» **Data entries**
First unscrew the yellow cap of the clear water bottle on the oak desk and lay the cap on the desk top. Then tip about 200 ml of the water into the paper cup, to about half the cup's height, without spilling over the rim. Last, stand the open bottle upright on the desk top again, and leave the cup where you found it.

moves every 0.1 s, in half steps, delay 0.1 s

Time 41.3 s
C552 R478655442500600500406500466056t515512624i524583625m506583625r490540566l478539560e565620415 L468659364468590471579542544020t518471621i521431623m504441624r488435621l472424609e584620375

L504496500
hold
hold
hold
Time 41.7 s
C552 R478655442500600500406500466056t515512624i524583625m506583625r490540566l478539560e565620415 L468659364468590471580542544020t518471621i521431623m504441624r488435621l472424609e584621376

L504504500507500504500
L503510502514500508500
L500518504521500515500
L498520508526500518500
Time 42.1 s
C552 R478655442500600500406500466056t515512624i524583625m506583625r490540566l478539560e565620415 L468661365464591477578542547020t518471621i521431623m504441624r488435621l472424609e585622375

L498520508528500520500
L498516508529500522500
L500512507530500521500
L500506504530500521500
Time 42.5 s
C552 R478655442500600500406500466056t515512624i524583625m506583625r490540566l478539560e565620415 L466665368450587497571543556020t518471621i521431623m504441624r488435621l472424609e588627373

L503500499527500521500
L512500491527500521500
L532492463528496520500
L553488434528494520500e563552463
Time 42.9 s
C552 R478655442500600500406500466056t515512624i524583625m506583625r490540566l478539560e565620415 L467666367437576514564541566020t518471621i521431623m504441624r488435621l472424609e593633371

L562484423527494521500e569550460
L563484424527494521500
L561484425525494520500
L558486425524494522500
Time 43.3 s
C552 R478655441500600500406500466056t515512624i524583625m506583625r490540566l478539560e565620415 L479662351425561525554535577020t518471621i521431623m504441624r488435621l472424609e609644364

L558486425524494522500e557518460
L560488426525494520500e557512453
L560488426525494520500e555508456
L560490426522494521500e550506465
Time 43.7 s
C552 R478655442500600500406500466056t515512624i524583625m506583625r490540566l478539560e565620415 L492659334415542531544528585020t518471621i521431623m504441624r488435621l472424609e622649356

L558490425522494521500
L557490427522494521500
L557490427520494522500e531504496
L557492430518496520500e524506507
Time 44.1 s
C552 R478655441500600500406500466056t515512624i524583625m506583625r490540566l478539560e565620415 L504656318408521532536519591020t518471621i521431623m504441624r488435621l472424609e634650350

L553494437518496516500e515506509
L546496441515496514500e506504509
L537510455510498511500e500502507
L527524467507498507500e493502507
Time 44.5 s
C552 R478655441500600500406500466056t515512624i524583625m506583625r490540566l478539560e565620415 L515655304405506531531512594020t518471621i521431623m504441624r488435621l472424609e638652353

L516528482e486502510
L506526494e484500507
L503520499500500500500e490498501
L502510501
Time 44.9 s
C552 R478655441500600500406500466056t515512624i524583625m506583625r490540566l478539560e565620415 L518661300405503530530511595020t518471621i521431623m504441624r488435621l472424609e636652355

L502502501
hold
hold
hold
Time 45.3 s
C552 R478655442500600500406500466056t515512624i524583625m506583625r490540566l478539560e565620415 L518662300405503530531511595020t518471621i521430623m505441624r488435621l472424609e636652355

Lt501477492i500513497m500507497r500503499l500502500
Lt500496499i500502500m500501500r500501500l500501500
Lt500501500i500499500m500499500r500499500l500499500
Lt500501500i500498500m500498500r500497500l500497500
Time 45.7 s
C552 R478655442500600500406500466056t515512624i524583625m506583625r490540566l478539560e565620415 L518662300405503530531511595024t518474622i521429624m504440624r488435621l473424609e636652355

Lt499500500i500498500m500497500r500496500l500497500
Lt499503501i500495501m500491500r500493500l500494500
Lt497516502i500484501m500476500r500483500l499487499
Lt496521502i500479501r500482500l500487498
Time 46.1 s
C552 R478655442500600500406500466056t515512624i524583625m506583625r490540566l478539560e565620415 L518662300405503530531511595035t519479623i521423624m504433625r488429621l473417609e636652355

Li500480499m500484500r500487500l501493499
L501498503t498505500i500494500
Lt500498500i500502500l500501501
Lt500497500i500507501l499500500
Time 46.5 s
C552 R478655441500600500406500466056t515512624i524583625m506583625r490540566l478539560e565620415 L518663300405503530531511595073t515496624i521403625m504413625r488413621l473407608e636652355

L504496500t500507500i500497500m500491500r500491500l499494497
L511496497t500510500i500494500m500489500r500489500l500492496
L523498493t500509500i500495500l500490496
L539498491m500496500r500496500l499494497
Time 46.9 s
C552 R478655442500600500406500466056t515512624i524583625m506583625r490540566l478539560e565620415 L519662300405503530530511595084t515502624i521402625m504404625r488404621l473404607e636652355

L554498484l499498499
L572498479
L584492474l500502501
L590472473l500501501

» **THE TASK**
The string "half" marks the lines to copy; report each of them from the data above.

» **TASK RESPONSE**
First unscrew the yellow cap of the clear water bottle on the oak desk and lay the cap on the desk top. Then tip about 200 ml of the water into the paper cup, to about half the cup's height, without spilling over the rim. Last, stand the open bottle upright on the desk top again, and leave the cup where you found it.
moves every 0.1 s, in half steps, delay 0.1 s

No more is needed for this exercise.